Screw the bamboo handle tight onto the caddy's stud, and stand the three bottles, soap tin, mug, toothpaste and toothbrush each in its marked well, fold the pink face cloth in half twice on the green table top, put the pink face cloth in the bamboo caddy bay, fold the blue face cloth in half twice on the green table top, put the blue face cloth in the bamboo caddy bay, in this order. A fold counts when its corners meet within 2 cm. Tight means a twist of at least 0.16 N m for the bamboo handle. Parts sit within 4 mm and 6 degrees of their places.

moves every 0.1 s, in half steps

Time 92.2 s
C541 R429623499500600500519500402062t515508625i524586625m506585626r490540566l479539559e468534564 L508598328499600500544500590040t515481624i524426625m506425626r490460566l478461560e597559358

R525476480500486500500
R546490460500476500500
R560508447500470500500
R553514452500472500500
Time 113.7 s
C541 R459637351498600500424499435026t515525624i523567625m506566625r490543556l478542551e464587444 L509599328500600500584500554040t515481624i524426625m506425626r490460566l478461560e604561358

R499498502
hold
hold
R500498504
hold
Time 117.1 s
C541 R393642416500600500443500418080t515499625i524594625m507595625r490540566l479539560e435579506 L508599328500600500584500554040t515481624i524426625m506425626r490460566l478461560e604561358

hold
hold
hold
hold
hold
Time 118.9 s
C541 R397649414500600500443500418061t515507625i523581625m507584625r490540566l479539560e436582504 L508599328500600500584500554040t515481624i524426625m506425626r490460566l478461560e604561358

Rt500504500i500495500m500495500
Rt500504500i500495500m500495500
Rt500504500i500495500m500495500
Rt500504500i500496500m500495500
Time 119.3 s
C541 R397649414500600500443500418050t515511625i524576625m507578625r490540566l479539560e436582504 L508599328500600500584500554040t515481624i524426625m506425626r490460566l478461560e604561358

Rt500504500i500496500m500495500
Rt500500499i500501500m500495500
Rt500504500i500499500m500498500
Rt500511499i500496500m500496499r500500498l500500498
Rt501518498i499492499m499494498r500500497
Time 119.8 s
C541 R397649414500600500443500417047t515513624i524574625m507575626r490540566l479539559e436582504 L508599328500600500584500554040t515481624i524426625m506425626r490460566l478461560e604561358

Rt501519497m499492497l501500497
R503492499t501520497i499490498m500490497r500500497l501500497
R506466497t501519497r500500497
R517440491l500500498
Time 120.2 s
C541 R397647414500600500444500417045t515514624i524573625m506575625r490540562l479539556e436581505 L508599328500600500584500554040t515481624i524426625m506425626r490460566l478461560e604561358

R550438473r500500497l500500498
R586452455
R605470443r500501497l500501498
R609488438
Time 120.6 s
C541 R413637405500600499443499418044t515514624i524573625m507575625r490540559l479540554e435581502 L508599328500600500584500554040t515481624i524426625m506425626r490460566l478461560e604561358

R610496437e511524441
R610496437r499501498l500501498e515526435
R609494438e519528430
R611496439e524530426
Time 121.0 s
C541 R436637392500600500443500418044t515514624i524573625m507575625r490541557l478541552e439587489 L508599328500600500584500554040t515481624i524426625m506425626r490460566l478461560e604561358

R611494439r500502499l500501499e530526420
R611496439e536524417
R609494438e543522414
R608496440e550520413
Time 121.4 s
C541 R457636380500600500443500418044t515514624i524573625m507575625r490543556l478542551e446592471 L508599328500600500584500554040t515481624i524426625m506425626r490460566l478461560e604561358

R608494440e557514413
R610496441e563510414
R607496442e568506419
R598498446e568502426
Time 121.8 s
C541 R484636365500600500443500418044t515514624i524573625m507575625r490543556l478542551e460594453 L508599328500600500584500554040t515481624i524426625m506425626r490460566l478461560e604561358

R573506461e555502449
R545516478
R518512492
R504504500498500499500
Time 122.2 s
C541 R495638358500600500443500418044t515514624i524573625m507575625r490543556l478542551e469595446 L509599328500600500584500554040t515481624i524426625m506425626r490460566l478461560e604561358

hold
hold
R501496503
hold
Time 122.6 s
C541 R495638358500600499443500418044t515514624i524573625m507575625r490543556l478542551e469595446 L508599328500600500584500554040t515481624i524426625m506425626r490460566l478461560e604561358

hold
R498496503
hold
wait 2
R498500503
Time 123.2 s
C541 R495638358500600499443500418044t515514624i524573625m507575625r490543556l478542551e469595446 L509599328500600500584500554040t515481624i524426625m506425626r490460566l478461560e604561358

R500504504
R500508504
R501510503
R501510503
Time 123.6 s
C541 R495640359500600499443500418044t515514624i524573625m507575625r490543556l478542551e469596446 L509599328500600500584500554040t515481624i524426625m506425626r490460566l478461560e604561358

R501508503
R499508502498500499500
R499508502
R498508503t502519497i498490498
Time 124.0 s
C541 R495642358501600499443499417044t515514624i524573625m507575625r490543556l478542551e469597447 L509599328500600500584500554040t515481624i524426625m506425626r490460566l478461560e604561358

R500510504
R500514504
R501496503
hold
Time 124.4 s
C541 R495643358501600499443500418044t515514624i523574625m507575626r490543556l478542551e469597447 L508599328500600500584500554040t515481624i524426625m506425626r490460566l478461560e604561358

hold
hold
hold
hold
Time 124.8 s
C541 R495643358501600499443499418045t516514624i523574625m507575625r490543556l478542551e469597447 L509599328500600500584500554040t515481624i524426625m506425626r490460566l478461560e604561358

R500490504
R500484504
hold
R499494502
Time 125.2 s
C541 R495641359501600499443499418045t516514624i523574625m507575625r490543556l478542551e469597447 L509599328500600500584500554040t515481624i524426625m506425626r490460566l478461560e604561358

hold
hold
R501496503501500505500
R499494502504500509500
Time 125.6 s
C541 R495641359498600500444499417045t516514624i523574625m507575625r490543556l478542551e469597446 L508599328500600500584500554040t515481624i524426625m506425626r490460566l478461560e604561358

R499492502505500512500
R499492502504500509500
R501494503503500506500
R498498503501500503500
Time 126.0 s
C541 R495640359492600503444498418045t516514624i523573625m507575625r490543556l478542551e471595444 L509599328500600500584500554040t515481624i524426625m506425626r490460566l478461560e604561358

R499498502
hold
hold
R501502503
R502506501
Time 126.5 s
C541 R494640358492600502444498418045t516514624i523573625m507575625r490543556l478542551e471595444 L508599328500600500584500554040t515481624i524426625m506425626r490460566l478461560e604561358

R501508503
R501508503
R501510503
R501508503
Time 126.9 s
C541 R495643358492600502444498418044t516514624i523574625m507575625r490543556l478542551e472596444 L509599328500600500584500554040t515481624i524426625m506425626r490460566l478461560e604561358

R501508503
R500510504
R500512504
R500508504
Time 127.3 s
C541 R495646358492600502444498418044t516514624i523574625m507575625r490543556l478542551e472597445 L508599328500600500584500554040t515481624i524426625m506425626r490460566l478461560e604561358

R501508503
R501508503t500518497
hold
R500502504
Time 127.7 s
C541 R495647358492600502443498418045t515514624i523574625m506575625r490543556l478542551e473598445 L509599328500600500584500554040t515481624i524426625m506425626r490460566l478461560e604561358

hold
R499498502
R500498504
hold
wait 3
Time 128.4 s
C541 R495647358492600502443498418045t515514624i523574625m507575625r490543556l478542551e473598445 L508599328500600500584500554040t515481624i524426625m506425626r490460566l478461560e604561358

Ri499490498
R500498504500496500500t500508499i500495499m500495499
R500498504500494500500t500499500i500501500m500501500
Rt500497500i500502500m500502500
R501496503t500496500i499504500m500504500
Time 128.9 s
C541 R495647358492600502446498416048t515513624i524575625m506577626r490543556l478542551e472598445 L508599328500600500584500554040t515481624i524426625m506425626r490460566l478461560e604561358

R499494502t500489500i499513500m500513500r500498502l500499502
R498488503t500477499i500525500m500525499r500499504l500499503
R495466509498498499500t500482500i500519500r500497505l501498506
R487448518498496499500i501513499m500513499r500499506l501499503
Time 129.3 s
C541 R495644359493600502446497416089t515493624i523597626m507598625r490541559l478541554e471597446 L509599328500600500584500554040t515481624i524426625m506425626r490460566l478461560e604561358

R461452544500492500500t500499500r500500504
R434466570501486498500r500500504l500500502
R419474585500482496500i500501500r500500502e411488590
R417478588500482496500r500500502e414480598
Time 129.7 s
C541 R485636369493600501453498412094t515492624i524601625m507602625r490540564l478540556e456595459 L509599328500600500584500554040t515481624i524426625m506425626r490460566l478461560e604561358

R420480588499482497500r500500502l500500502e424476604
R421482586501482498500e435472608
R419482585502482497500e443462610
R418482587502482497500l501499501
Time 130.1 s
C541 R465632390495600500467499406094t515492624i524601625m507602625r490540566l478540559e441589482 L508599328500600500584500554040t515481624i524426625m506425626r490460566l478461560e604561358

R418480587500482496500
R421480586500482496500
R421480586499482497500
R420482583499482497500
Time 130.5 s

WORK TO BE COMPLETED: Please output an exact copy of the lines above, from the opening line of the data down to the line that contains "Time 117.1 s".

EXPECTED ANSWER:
Screw the bamboo handle tight onto the caddy's stud, and stand the three bottles, soap tin, mug, toothpaste and toothbrush each in its marked well, fold the pink face cloth in half twice on the green table top, put the pink face cloth in the bamboo caddy bay, fold the blue face cloth in half twice on the green table top, put the blue face cloth in the bamboo caddy bay, in this order. A fold counts when its corners meet within 2 cm. Tight means a twist of at least 0.16 N m for the bamboo handle. Parts sit within 4 mm and 6 degrees of their places.

moves every 0.1 s, in half steps

Time 92.2 s
C541 R429623499500600500519500402062t515508625i524586625m506585626r490540566l479539559e468534564 L508598328499600500544500590040t515481624i524426625m506425626r490460566l478461560e597559358

R525476480500486500500
R546490460500476500500
R560508447500470500500
R553514452500472500500
Time 113.7 s
C541 R459637351498600500424499435026t515525624i523567625m506566625r490543556l478542551e464587444 L509599328500600500584500554040t515481624i524426625m506425626r490460566l478461560e604561358

R499498502
hold
hold
R500498504
hold
Time 117.1 s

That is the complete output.